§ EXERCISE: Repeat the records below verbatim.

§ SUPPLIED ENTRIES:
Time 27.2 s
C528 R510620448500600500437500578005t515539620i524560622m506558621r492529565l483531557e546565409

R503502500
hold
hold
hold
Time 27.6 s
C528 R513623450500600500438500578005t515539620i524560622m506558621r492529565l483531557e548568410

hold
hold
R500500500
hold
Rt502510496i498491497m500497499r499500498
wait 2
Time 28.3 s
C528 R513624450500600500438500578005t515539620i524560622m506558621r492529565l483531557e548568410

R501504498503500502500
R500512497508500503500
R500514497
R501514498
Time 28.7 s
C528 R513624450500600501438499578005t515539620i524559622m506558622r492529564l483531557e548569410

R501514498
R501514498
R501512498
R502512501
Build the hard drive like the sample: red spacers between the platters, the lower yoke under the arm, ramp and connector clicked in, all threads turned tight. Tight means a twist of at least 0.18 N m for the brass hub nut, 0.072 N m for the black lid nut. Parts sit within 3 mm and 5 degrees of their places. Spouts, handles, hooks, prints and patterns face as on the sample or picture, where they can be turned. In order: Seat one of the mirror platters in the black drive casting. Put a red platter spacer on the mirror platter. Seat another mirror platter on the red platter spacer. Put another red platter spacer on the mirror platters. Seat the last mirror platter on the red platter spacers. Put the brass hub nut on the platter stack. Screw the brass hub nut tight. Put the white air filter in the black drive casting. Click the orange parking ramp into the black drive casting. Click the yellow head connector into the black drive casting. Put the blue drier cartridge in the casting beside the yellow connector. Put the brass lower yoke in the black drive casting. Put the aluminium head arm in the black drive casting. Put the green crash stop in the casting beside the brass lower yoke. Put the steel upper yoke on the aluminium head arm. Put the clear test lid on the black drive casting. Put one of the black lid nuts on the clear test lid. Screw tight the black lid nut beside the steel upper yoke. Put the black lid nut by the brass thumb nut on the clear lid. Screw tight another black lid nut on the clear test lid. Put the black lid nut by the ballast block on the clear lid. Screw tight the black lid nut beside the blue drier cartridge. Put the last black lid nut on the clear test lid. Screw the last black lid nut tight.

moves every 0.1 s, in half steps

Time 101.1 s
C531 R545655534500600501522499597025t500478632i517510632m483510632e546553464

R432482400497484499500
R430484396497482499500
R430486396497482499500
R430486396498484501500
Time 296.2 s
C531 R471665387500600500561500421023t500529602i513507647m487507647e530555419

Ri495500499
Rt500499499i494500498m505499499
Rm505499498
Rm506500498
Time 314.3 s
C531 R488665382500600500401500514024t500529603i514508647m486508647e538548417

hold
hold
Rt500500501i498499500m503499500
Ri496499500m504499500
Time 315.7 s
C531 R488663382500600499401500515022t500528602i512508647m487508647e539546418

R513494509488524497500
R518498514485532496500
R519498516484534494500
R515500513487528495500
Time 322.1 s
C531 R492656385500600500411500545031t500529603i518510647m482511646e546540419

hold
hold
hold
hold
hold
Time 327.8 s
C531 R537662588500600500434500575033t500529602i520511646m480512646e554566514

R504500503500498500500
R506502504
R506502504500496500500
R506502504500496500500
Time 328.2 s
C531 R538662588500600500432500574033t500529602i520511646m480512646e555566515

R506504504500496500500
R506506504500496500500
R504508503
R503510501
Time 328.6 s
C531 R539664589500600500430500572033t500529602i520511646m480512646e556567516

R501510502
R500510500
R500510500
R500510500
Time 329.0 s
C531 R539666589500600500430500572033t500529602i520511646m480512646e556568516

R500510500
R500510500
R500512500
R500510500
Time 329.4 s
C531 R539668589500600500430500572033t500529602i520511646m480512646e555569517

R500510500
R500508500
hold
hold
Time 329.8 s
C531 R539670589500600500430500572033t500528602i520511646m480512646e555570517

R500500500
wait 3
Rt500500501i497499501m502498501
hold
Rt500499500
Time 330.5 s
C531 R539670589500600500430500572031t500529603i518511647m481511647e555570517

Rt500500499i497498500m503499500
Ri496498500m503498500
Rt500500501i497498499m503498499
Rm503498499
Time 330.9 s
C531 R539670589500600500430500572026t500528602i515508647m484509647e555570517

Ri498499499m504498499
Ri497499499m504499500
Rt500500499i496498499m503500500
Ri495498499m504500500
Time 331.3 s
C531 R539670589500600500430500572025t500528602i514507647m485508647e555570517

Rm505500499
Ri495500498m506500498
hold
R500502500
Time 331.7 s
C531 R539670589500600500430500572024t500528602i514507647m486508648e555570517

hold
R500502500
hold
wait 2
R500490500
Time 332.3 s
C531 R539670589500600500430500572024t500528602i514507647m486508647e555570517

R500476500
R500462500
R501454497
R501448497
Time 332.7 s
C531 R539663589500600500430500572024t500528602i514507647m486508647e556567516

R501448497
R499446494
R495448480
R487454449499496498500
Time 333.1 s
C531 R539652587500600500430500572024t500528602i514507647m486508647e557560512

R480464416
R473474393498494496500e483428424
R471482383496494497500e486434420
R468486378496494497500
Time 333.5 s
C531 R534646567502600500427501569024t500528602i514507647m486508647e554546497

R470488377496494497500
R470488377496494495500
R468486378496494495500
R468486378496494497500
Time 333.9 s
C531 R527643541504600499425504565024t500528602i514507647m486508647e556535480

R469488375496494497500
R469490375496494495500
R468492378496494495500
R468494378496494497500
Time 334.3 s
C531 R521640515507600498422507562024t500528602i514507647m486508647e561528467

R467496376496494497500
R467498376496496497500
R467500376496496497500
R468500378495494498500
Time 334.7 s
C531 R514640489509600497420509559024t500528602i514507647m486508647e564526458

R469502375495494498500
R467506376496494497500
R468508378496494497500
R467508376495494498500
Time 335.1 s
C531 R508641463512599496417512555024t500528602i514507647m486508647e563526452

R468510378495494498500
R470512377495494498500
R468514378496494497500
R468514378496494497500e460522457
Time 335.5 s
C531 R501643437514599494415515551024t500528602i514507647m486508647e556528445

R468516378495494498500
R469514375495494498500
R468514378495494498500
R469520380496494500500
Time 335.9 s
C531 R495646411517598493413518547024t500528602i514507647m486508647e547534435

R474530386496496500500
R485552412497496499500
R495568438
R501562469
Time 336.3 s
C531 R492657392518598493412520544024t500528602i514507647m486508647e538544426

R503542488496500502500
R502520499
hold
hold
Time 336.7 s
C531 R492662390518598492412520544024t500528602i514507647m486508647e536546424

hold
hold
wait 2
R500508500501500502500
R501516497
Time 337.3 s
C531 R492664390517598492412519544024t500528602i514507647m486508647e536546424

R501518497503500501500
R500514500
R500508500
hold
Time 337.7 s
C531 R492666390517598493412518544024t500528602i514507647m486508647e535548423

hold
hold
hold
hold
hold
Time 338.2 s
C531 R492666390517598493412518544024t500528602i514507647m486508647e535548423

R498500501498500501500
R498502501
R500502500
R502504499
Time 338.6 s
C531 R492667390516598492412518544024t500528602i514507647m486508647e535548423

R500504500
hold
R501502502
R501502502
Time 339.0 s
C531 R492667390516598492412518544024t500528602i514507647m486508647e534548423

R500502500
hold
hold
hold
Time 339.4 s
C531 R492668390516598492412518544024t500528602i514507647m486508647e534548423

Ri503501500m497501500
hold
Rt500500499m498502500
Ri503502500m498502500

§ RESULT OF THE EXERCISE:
Time 27.2 s
C528 R510620448500600500437500578005t515539620i524560622m506558621r492529565l483531557e546565409

R503502500
hold
hold
hold
Time 27.6 s
C528 R513623450500600500438500578005t515539620i524560622m506558621r492529565l483531557e548568410

hold
hold
R500500500
hold
Rt502510496i498491497m500497499r499500498
wait 2
Time 28.3 s
C528 R513624450500600500438500578005t515539620i524560622m506558621r492529565l483531557e548568410

R501504498503500502500
R500512497508500503500
R500514497
R501514498
Time 28.7 s
C528 R513624450500600501438499578005t515539620i524559622m506558622r492529564l483531557e548569410

R501514498
R501514498
R501512498
R502512501
Build the hard drive like the sample: red spacers between the platters, the lower yoke under the arm, ramp and connector clicked in, all threads turned tight. Tight means a twist of at least 0.18 N m for the brass hub nut, 0.072 N m for the black lid nut. Parts sit within 3 mm and 5 degrees of their places. Spouts, handles, hooks, prints and patterns face as on the sample or picture, where they can be turned. In order: Seat one of the mirror platters in the black drive casting. Put a red platter spacer on the mirror platter. Seat another mirror platter on the red platter spacer. Put another red platter spacer on the mirror platters. Seat the last mirror platter on the red platter spacers. Put the brass hub nut on the platter stack. Screw the brass hub nut tight. Put the white air filter in the black drive casting. Click the orange parking ramp into the black drive casting. Click the yellow head connector into the black drive casting. Put the blue drier cartridge in the casting beside the yellow connector. Put the brass lower yoke in the black drive casting. Put the aluminium head arm in the black drive casting. Put the green crash stop in the casting beside the brass lower yoke. Put the steel upper yoke on the aluminium head arm. Put the clear test lid on the black drive casting. Put one of the black lid nuts on the clear test lid. Screw tight the black lid nut beside the steel upper yoke. Put the black lid nut by the brass thumb nut on the clear lid. Screw tight another black lid nut on the clear test lid. Put the black lid nut by the ballast block on the clear lid. Screw tight the black lid nut beside the blue drier cartridge. Put the last black lid nut on the clear test lid. Screw the last black lid nut tight.

moves every 0.1 s, in half steps

Time 101.1 s
C531 R545655534500600501522499597025t500478632i517510632m483510632e546553464

R432482400497484499500
R430484396497482499500
R430486396497482499500
R430486396498484501500
Time 296.2 s
C531 R471665387500600500561500421023t500529602i513507647m487507647e530555419

Ri495500499
Rt500499499i494500498m505499499
Rm505499498
Rm506500498
Time 314.3 s
C531 R488665382500600500401500514024t500529603i514508647m486508647e538548417

hold
hold
Rt500500501i498499500m503499500
Ri496499500m504499500
Time 315.7 s
C531 R488663382500600499401500515022t500528602i512508647m487508647e539546418

R513494509488524497500
R518498514485532496500
R519498516484534494500
R515500513487528495500
Time 322.1 s
C531 R492656385500600500411500545031t500529603i518510647m482511646e546540419

hold
hold
hold
hold
hold
Time 327.8 s
C531 R537662588500600500434500575033t500529602i520511646m480512646e554566514

R504500503500498500500
R506502504
R506502504500496500500
R506502504500496500500
Time 328.2 s
C531 R538662588500600500432500574033t500529602i520511646m480512646e555566515

R506504504500496500500
R506506504500496500500
R504508503
R503510501
Time 328.6 s
C531 R539664589500600500430500572033t500529602i520511646m480512646e556567516

R501510502
R500510500
R500510500
R500510500
Time 329.0 s
C531 R539666589500600500430500572033t500529602i520511646m480512646e556568516

R500510500
R500510500
R500512500
R500510500
Time 329.4 s
C531 R539668589500600500430500572033t500529602i520511646m480512646e555569517

R500510500
R500508500
hold
hold
Time 329.8 s
C531 R539670589500600500430500572033t500528602i520511646m480512646e555570517

R500500500
wait 3
Rt500500501i497499501m502498501
hold
Rt500499500
Time 330.5 s
C531 R539670589500600500430500572031t500529603i518511647m481511647e555570517

Rt500500499i497498500m503499500
Ri496498500m503498500
Rt500500501i497498499m503498499
Rm503498499
Time 330.9 s
C531 R539670589500600500430500572026t500528602i515508647m484509647e555570517

Ri498499499m504498499
Ri497499499m504499500
Rt500500499i496498499m503500500
Ri495498499m504500500
Time 331.3 s
C531 R539670589500600500430500572025t500528602i514507647m485508647e555570517

Rm505500499
Ri495500498m506500498
hold
R500502500
Time 331.7 s
C531 R539670589500600500430500572024t500528602i514507647m486508648e555570517

hold
R500502500
hold
wait 2
R500490500
Time 332.3 s
C531 R539670589500600500430500572024t500528602i514507647m486508647e555570517

R500476500
R500462500
R501454497
R501448497
Time 332.7 s
C531 R539663589500600500430500572024t500528602i514507647m486508647e556567516

R501448497
R499446494
R495448480
R487454449499496498500
Time 333.1 s
C531 R539652587500600500430500572024t500528602i514507647m486508647e557560512

R480464416
R473474393498494496500e483428424
R471482383496494497500e486434420
R468486378496494497500
Time 333.5 s
C531 R534646567502600500427501569024t500528602i514507647m486508647e554546497

R470488377496494497500
R470488377496494495500
R468486378496494495500
R468486378496494497500
Time 333.9 s
C531 R527643541504600499425504565024t500528602i514507647m486508647e556535480

R469488375496494497500
R469490375496494495500
R468492378496494495500
R468494378496494497500
Time 334.3 s
C531 R521640515507600498422507562024t500528602i514507647m486508647e561528467

R467496376496494497500
R467498376496496497500
R467500376496496497500
R468500378495494498500
Time 334.7 s
C531 R514640489509600497420509559024t500528602i514507647m486508647e564526458

R469502375495494498500
R467506376496494497500
R468508378496494497500
R467508376495494498500
Time 335.1 s
C531 R508641463512599496417512555024t500528602i514507647m486508647e563526452

R468510378495494498500
R470512377495494498500
R468514378496494497500
R468514378496494497500e460522457
Time 335.5 s
C531 R501643437514599494415515551024t500528602i514507647m486508647e556528445

R468516378495494498500
R469514375495494498500
R468514378495494498500
R469520380496494500500
Time 335.9 s
C531 R495646411517598493413518547024t500528602i514507647m486508647e547534435

R474530386496496500500
R485552412497496499500
R495568438
R501562469
Time 336.3 s
C531 R492657392518598493412520544024t500528602i514507647m486508647e538544426

R503542488496500502500
R502520499
hold
hold
Time 336.7 s
C531 R492662390518598492412520544024t500528602i514507647m486508647e536546424

hold
hold
wait 2
R500508500501500502500
R501516497
Time 337.3 s
C531 R492664390517598492412519544024t500528602i514507647m486508647e536546424

R501518497503500501500
R500514500
R500508500
hold
Time 337.7 s
C531 R492666390517598493412518544024t500528602i514507647m486508647e535548423

hold
hold
hold
hold
hold
Time 338.2 s
C531 R492666390517598493412518544024t500528602i514507647m486508647e535548423

R498500501498500501500
R498502501
R500502500
R502504499
Time 338.6 s
C531 R492667390516598492412518544024t500528602i514507647m486508647e535548423

R500504500
hold
R501502502
R501502502
Time 339.0 s
C531 R492667390516598492412518544024t500528602i514507647m486508647e534548423

R500502500
hold
hold
hold
Time 339.4 s
C531 R492668390516598492412518544024t500528602i514507647m486508647e534548423

Ri503501500m497501500
hold
Rt500500499m498502500
Ri503502500m498502500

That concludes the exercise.